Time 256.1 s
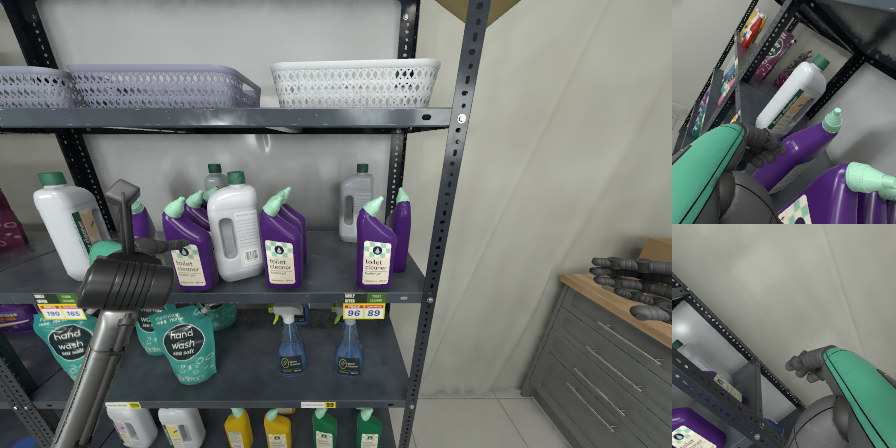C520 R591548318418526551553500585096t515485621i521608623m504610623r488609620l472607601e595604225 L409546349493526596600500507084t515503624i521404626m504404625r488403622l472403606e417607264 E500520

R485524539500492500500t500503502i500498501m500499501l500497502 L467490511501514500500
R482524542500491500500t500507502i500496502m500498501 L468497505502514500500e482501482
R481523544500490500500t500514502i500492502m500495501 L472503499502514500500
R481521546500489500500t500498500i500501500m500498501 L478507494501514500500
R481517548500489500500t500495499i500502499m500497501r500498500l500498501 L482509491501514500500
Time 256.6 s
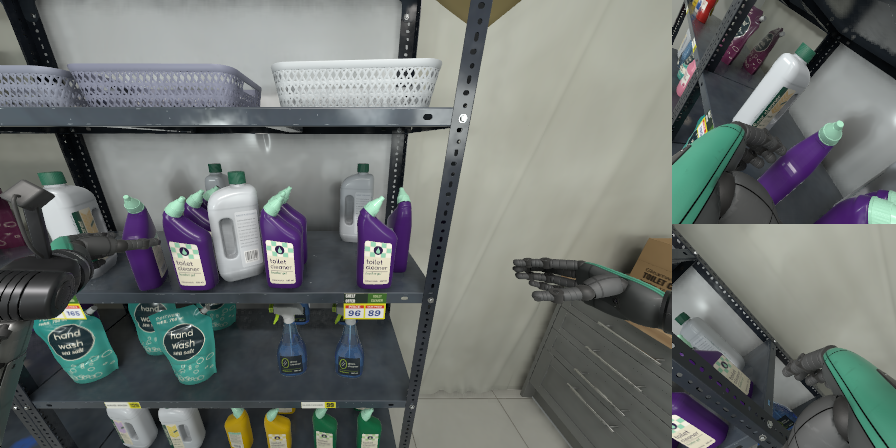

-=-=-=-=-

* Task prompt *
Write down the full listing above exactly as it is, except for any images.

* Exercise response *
Time 256.1 s
C520 R591548318418526551553500585096t515485621i521608623m504610623r488609620l472607601e595604225 L409546349493526596600500507084t515503624i521404626m504404625r488403622l472403606e417607264 E500520

R485524539500492500500t500503502i500498501m500499501l500497502 L467490511501514500500
R482524542500491500500t500507502i500496502m500498501 L468497505502514500500e482501482
R481523544500490500500t500514502i500492502m500495501 L472503499502514500500
R481521546500489500500t500498500i500501500m500498501 L478507494501514500500
R481517548500489500500t500495499i500502499m500497501r500498500l500498501 L482509491501514500500
Time 256.6 s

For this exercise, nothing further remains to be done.